Break up the big banks: Even the president of the Dallas Fed is calling for the dismemberment of too-big-to-fail banks. This goes far beyond the so-called Volker rule or the return of Glass-Steagall, which separates consumer banking (our insured deposits) from investment banking (their casinos).
These giant financial entities have to be broken up into bite-size chunks so that no one firm can blackmail the economy into a bailout. Capitalism has a lot of problems. But if you take away the fear of bankruptcy, you exacerbate its worst tendencies. Give the big banks the power to rip us off and they will, no matter what their eloquent CEOs say to Congress about their ability to manage risk.
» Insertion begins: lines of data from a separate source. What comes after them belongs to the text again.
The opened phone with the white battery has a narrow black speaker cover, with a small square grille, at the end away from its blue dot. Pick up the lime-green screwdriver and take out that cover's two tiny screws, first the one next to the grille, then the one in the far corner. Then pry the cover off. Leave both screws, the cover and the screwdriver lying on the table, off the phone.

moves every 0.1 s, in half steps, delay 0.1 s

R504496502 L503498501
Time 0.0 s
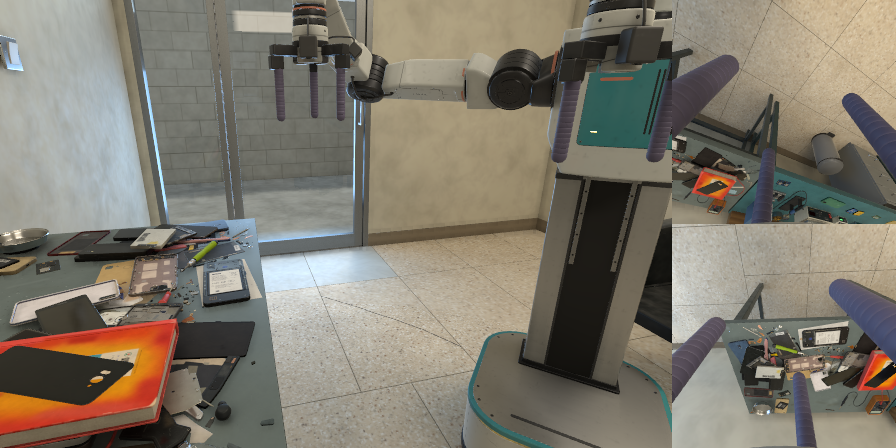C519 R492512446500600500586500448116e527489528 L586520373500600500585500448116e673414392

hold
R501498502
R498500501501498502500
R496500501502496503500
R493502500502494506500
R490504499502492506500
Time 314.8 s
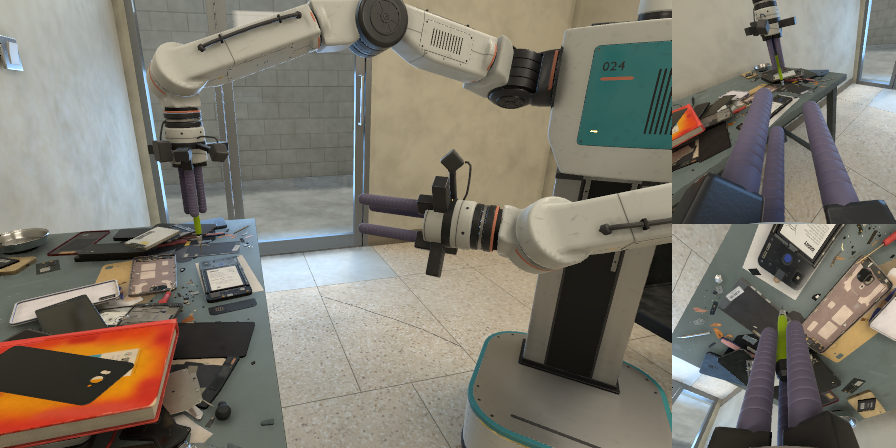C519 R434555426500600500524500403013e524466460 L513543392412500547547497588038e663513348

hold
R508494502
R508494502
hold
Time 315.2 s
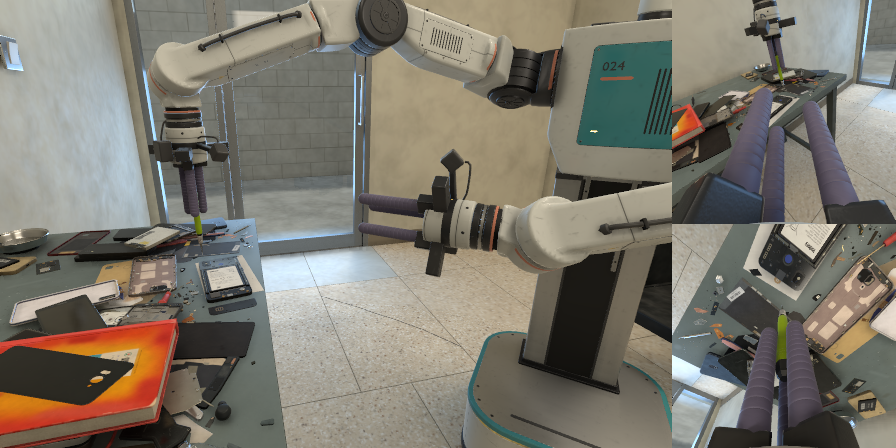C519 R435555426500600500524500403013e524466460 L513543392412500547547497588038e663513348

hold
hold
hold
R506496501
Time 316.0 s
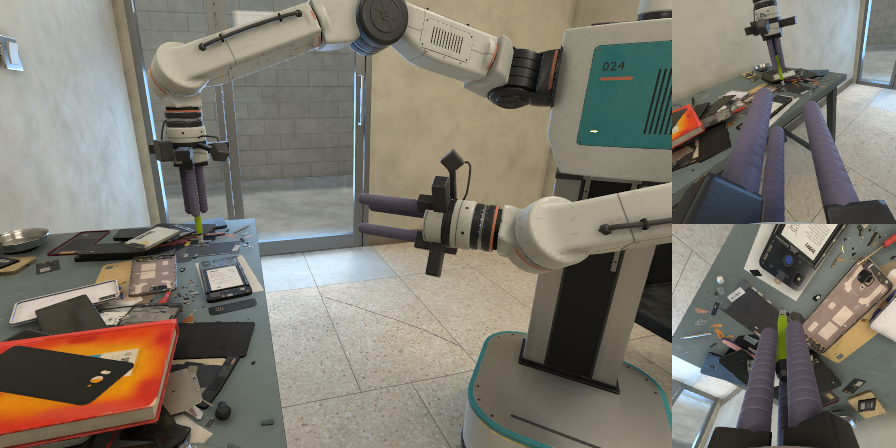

Pass a financial transaction tax (Robin Hood tax): Big banks and their hedge fund cousins are using high-speed trading to extract a hidden tax. Let's make that tax overt and have it go to the commonwealth instead of into Wall Street's pockets. It will reduce, if not eliminate, the high-speed predator trading and help provide the funding we need to build a more just and equitable society. (The New York Times reports on 1/22/13 that several European countries will soon implement such a tax.)
Defeat each and every politician who takes money from Wall Street:I know, I know. If we did that, Congress would nearly be empty. But we need to break the incestuous links between Washington and Wall Street. The Democrats, in particular, must be forced to realize that they can't be the party of both the predators and the prey. We need to remind them that when they say the word "debt" it all starts on Wall Street. There would be no talk of a so-called debt crisis were it not for the Wall Street crash born and bred within too-big-to-fail banks.
A true political fighter for Main Street should be furious that these banks and their hedge fund cousins took record profits when they pumped up the housing bubble, then profited again by helping it burst, and then profited yet again while gorging on bailouts. Meanwhile, 9 million jobs were destroyed. Instead of setting their sights on Social Security and Medicare, politicians should go after the biggest entitlement in history -- too-big-to-fail banks.